“Ne demande jamais ton chemin à quelqu'un qui le connaît, car tu ne pourrais pas t'égarer !”.

Rabbi Nahman de Braslav

Origines

Le mouvement de la Kabbale a des origines très anciennes. On trouve déjà une partie de ses éléments dans la littérature apocalyptique des IIe et Ier siècles avant J.-C. Les Esséniens ont parfois été considérés comme des précurseurs de la Kabbale. Le Sefer ha-Zohar, livre sacré des kabbalistes, prétend rapporter l'enseignement que Simon bar Yohaï dispensait à ses disciples au IIe siècle après J.-C. Le Sefer ha-Yetzirah, redécouvert au IXe siècle, fut écrit entre le IIIe et le VIe siècle ; il contient déjà les éléments d'une cosmogonie fondée sur les dix chiffres (les 10 Sefirot) et les 22 lettres de l'alphabet hébraïque, et propose le Grand Nom de Dieu comme objet suprême de la méditation.


Développement

À partir du XIIIe siècle, les kabbalistes apparaissent comme un groupe mystique distinct, avec Abraham Aboulafia, représentant du kabbalisme extatique, qui puise son inspiration à la fois dans le Sefer ha-Yetzira et dans l'œuvre du philosophe juif Maïmonide (1135-1204), et surtout avec Moïse de León, qui, entre 1270 et 1280, écrit en araméen une série de traités dont l'ensemble constitue le Sefer ha-Zohar ou Livre de la Splendeur : l'importance de ce maître livre de la Kabbale fut telle que l'on a souvent confondu la doctrine tout entière avec cette œuvre particulière.

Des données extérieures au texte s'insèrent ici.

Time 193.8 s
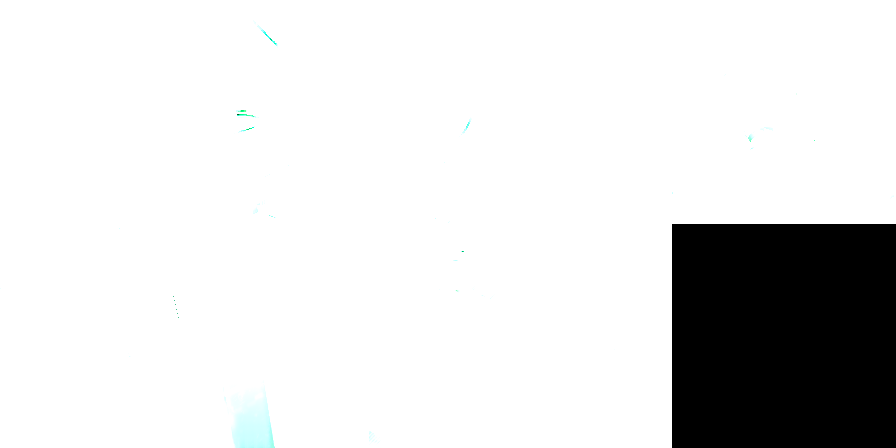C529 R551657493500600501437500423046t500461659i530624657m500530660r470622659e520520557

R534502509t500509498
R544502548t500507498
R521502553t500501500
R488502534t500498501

En 1492, les Juifs sont chassés d'Espagne par Isabelle la Catholique, et un groupe de mystiques part s'établir à Safad, petite ville de Galilée où, pendant plus d'un siècle, les activités kabbalistes vont connaître une vie intense. Moïse Cordovero et surtout Isaac Louria transportent la Kabbale du cercle étroit des initiés jusque dans la conscience populaire. Leur doctrine est une tentative pour surmonter l'exil, en en aggravant les tourments, mais en exaltant l'espoir d'une rédemption. L'accent est mis sur le rôle véritable de la Loi : diriger l'effort intérieur de l'Homme vers la restauration de l'harmonie universelle.

Un siècle plus tard, la Kabbale aboutit à la doctrine hérétique de Sabbataï Zevi, qui se proclame Messie et suscite une immense espérance dans le monde juif. En 1666, il se convertit à l'islam, mais, en dépit de son apostasie et jusqu'à nos jours, il conserve des disciples qui croient voir personnifiée en lui la vieille conception du Messie torturé par les puissances du mal.

Le kabbalisme, bien que comptant encore quelques adeptes, a aujourd'hui cédé la place à une autre forme de mysticisme, le hassidisme (de hassid, «pieux»), rénové en Europe orientale vers le milieu du XVIIIe siècle, mais qui a hérité beaucoup d'éléments de l'ancienne mystique.

La pensée kabbaliste, d'essence purement juive, a pénétré le monde chrétien. Les cathares ne l'ont sans doute pas ignorée. Raymond Lulle (1233-1315), Pic de La Mirandole (1463-1494), Reuchlin (1455-1522) et Paracelse (1493-1541) s'en sont inspirés, ainsi que de nombreux écrivains.